In Venezuela droht eine Sozialrevolte
Verzweifelte Mütter schauten darauf, dass ihre Kinder möglichst bis Mittag schlafen – so ersparten sie sich eine Mahlzeit für ihre Liebsten. Mit diesem bizarren Beispiel aus dem Alltag veranschaulicht der venezolanische Bischof Jose Luis Azuaje Ayala das „humanitäre Desaster“ in seinem Heimatland.

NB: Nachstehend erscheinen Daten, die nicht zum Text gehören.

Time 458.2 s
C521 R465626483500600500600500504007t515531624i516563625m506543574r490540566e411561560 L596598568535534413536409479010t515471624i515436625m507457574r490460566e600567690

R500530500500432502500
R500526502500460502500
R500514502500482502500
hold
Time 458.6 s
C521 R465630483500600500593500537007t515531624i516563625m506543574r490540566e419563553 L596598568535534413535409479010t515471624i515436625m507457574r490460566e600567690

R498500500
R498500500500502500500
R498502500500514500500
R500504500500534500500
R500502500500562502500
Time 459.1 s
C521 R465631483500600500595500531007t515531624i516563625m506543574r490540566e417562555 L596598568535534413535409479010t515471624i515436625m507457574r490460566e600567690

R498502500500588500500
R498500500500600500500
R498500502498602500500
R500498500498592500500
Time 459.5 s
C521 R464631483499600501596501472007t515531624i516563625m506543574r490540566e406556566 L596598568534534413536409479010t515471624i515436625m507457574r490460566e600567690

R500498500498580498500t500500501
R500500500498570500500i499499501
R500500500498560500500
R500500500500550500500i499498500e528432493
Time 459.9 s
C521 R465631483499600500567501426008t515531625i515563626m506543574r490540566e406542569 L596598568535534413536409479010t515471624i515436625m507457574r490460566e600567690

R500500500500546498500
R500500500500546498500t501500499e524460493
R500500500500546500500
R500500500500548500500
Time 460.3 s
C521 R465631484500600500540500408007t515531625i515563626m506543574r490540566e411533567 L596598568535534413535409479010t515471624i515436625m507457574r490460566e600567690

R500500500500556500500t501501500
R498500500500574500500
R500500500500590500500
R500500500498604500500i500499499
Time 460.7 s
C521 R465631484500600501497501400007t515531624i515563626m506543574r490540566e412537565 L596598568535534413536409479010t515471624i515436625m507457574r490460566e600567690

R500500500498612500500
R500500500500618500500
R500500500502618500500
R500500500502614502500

Es gebe kaum noch Lebensmittel und Medikamente, Spitäler funktionierten nicht mehr, Schulen müssten geschlossen bleiben, weil der Strom fehle. Somit sei auch die Wasserversorgung kollabiert, die Kommunikation ebenso. „Da fragt man sich: Ist das Strategie der Regierung, oder liegt es an der mangelnden Wartung“, sagte der Caritas-Präsident Lateinamerikas, der am Freitag am internationalen Humanitären Kongress in Wien teilnehmen wird, gestern in der Bundeshauptstadt.
Plünderungen
Die wenigen Waren, die noch vorhanden seien, würden quasi stündlich teuer. „Die Inflation im vergangenen Monat lag bei 120 Prozent und der Mindestlohn für einen Arbeiter bei 4,5 Euro“, schildert der 61-Jährige. Die Folge: Plünderungen. „Später kommen dann diese Menschen zu uns in die Pfarren. Im Beichtgespräch entschuldigen sie sich und sagen, die generelle Knappheit an allem und der Hunger hätten sie dazu getrieben. Normalerweise würden sie das nicht machen.“
300.000 Kinder seien unterernährt, die schlimmste Not von 150.000 habe die Caritas lindern können. Zugleich lasse Staatspräsident Nicolas Maduro keine (Nahrungsmittel-)Hilfe ins Land. „An den gesperrten Grenzen steht das Militär. Wir organisieren unsere Transporte daher über Trampelpfade. Die Leute, die diese Wege kennen, müssen wir freilich bezahlen“, sagt der Geistliche.
Für die dramatische Situation macht der Bischof die Regierung verantwortlich, die er „totalitär“ nennt. Im aktuellen Machtkampf stehe die venezolanische Kirche für einen Dialog, doch den lehne Maduro ab. Falls sich die Lage nicht bald entspanne, könnte es zu einem breiten Aufschrei in der Gesellschaft, zu einer Sozialrevolte kommen, warnt Jose Luis Azuaje Ayala.